Evaluatation of the gradients of class probabilities and logits with respect to attention layer and hidden states

I want to compute the gradient of class probability and class logits with respect to inputs in transformer models.

I have read issues #8601 and #8747, as well as the related test in the repository, to develop the following function.


def get_attention_hidden_states_grad_logits(hf_model, input, class_index, layer_index):
    model_outputs = hf_model(**input)

    hidden_sattes =  model.get("hidden_states", [])
    attentions =  model.get("attentions", [])

    [hidden_states[i].retain_grad() for i in range(len(hidden_states))]
    [attentions[i].retain_grad() for i in range(len(attentions))]

    class_logits = model_outputs.get('logits')
    class_probabilities = model_outputs.get('logits').softmax(dim=-1)

    class_logits.flatten()[logits_index].backward(retain_graph=True)

    hidden_states_grad = hidden_states[grad_index].grad
    attention_grads = attentions[grad_index].grad

    return hidden_states_grad, attention_grads, class_probabilities, class_logits

Question 1:

Is it necessary to apply the retain_grad method on all hidden_sattes and attentions? I think due to using the chain rule, using the following code would be enough (using the retain_grad method just for hidden states and attention of the first layer.)

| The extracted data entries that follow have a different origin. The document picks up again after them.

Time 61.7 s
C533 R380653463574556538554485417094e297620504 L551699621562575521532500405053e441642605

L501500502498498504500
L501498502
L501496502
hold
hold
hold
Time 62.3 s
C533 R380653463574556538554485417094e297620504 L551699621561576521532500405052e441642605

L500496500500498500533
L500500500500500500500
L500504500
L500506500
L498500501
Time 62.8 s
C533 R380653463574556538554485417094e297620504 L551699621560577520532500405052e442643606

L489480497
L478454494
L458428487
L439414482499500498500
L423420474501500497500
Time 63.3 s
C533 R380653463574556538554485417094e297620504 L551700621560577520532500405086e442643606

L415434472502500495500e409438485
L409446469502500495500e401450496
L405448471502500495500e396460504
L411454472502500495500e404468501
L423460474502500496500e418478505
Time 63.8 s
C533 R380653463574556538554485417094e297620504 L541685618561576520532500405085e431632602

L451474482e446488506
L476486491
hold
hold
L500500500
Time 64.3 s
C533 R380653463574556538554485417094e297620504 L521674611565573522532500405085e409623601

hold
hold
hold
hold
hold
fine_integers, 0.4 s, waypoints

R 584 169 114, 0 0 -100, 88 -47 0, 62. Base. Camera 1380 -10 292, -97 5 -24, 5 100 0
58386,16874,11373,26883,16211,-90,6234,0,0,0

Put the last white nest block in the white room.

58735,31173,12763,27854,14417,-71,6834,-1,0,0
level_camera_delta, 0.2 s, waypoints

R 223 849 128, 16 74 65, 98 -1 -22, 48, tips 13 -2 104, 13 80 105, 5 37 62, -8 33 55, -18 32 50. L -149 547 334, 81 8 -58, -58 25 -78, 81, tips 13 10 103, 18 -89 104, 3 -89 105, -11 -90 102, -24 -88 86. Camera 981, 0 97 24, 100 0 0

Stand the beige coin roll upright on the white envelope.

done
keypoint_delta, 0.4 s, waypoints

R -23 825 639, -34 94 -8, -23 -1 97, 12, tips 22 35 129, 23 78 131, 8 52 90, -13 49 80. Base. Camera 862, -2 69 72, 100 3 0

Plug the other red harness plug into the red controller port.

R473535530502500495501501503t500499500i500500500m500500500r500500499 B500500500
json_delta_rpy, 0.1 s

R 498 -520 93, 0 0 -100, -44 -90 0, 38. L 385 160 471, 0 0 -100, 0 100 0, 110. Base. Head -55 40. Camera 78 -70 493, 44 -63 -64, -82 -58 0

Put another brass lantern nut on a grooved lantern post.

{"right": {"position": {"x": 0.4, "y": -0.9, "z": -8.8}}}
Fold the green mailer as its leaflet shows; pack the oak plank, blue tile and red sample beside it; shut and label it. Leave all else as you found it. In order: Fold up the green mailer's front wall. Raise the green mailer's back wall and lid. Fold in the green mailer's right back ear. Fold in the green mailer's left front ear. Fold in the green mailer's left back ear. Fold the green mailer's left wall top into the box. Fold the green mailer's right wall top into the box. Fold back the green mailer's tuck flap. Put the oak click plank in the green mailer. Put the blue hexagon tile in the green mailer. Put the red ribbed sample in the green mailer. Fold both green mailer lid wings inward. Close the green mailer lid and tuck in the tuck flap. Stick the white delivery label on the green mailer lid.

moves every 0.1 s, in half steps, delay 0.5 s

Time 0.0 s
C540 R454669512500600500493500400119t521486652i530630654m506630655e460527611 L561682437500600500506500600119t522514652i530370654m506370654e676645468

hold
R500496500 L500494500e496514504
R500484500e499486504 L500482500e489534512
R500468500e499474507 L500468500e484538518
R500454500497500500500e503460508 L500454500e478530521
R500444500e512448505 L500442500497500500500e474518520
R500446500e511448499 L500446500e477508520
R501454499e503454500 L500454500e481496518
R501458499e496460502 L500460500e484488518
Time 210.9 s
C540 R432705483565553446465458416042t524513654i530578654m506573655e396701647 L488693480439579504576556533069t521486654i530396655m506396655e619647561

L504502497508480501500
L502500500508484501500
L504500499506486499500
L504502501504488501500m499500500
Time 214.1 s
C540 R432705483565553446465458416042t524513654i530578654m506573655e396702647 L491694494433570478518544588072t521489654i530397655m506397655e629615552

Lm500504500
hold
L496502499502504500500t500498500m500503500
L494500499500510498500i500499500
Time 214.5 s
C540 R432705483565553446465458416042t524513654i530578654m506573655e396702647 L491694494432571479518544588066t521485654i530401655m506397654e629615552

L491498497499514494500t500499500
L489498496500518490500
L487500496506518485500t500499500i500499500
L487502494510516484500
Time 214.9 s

def get_attention_hidden_states_grad_logits(hf_model, input, class_index, layer_index):
    model_outputs = hf_model(**input)

    hidden_sattes =  model.get("hidden_states", [])
    attentions =  model.get("attentions", [])

    hidden_states[0].retain_grad()
    attentions[0].retain_grad()

    class_logits = model_outputs.get('logits')
    class_probabilities = model_outputs.get('logits').softmax(dim=-1)

    class_logits.flatten()[logits_index].backward(retain_graph=True)

    hidden_states_grad = hidden_states[grad_index].grad
    attention_grads = attentions[grad_index].grad

    return hidden_states_grad, attention_grads, class_probabilities, class_logits

Question 2:

I’m wondering if it’s possible to calculate the gradient of class probabilities. Specifically, I’d like to know if the following code, which substitutes class probabilities with class logits, can be used to evaluate the gradient of class probabilities with respect to attentions and hidden states.

def get_attention_hidden_states_grad_probs(hf_model, input, class_index, layer_index):    model_outputs = hf_model(**input)
    hidden_sattes =  model.get("hidden_states", [])
    attentions =  model.get("attentions", [])

    [hidden_states[i].retain_grad() for i in range(len(hidden_states))]    
    [attentions[i].retain_grad() for i in range(len(attentions))]

    class_logits = model_outputs.get('logits')
    class_probabilities = model_outputs.get('logits').softmax(dim=-1)
    class_class_probabilities.flatten()[logits_index].backward(retain_graph=True)

    hidden_states_grad = hidden_states[grad_index].grad    
    attention_grads = attentions[grad_index].grad

    return hidden_states_grad, attention_grads, class_probabilities, class_logits

The gradients of attentions and hidden states change, which is surprising to me because the gradient of the attentions and hidden states with respect to inputs should not change as the intermediate variables when you change the output variables.

Question 3:

It appears that the following code can also evaluate the gradients of outputs (class probabilities or class logits) with respect to attention and hidden states. Can you please confirm if this is correct?

torch.autograd.grad(model_outputs.logits.flatten()[0], model_outputs.attentions[0], create_graph=True)
torch.autograd.grad(model_outputs.logits.flatten()[0], model_outputs.hidden_states[0], create_graph=True)

torch.autograd.grad(model_outputs.logits.softmax(dim=-1).flatten()[0], model_outputs.attentions[0], create_graph=True)
torch.autograd.grad(model_outputs.logits.softmax(dim=-1).flatten()[0], model_outputs.hidden_states[0], create_graph=True)

@joeddav @patrickvonplaten
Could you please confirm if I have made any errors? It would be tremendously helpful if you could provide me with the correct code to compute the gradient of attentions and hidden states. This is an essential aspect of my projects, and I greatly appreciate your assistance.

Side Note:

I know that the gradient of attention and hidden states does not change when we change the class_index; It is indeed for another purpose and future tasks.